The next portion is $domain=, so this rule will be stored for example.com. When you visit example.com, and call GetFiltersForDomain("example.com"), this rule will be loaded. The domain parameter binds the rule to limit it so it only functions/activates on a specific domain.

The tilde ~ operator on most options INVERTS the function of the rule. If I recall correctly, ads.example.com will be matched if you load the rule with GetWhitelistFiltersForDomain("foo.example.com") and then match but. But in this case, it's an exception, so you don't want to block that resource.

I know, it can get really complex.

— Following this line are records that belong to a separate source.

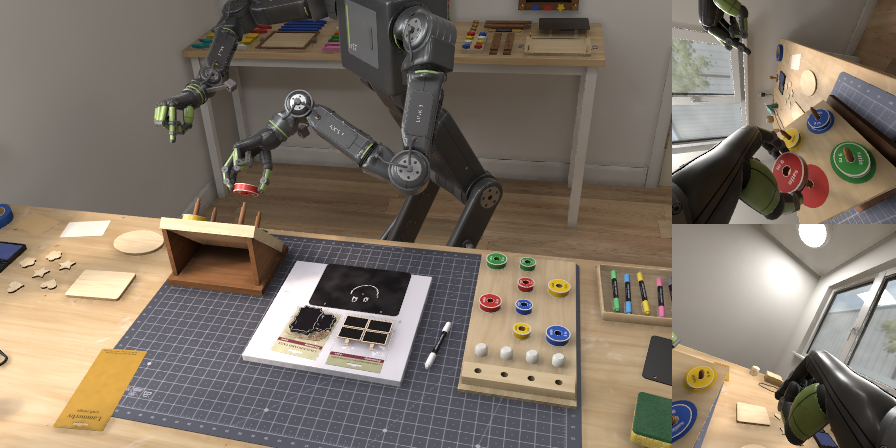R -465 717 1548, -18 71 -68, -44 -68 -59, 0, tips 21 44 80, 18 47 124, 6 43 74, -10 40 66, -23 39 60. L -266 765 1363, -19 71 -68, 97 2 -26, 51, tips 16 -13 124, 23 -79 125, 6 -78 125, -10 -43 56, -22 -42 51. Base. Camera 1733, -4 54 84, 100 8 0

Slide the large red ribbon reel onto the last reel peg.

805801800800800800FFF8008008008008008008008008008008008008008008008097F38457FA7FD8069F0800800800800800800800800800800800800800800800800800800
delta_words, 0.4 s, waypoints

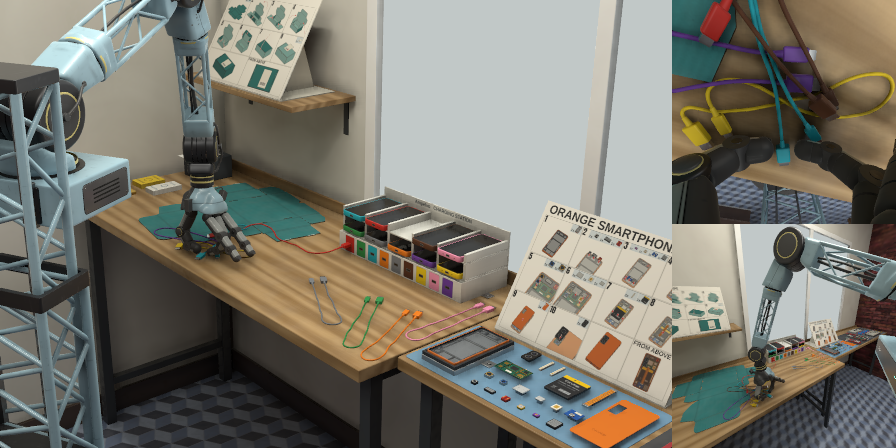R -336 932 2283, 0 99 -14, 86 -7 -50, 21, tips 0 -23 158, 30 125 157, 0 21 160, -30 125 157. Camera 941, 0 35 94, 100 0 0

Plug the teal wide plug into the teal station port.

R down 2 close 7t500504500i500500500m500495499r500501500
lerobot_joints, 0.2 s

Let me know if you have any further questions.

igvk commented 5 years ago

I tried to find some real examples from the current list.

Here is the whitelisting one: @@||www.google.com/adsense/search/async-ads.js$domain=webcrawler.com If I call GetWhitelistFiltersForDomain("www.google.com"), I still get this filter in the enumeration, although it definitely is relevant only for the domain webcrawler.com.

The same is true for the filter ||google.com/jsapi?autoload=*%22ads%22$script,domain=youtube.com and the call to GetFiltersForDomain("www.google.com").

TechnikEmpire commented 5 years ago

Ah ok. I think some of my logic got a little screwy when I added in referrers. I'll look at this.

Note that I don't completely conform and function like adblock plus. For example, you should strip leading www. off of domains when making rules. It's superfluous so I intentionally coded to ignore this. My primary goal was speed, so add in code to work around such things was against the nature of the library.

igvk commented 5 years ago

Well, i tried to give your library the original easylist (except for comment lines that it doesn't understand). Interesting that it mostly works in the case of www.google.com. I didn't know about incompatibilities, although I saw ignoring www prefix in matching code. Though I suppose the main slow part is the lines like that in calling code:

foreach (var filter in filters)
{
    if (filter.IsMatch(url, headers))
       return true; // match
}
TechnikEmpire commented 5 years ago

Look at the benchmarks in the wiki. This library is incredibly fast specifically because my priority was speed. I should document stripping the www. stuff though for sure.

igvk commented 5 years ago

Just to be clear - I am not doubting the speed of the library itself, that's great that it's fast. I was only commenting on the way that I use foreach in my code to check all the global filters for a given resource url. Looking forward to you fixing the issue with the domains. Thanks for the great work!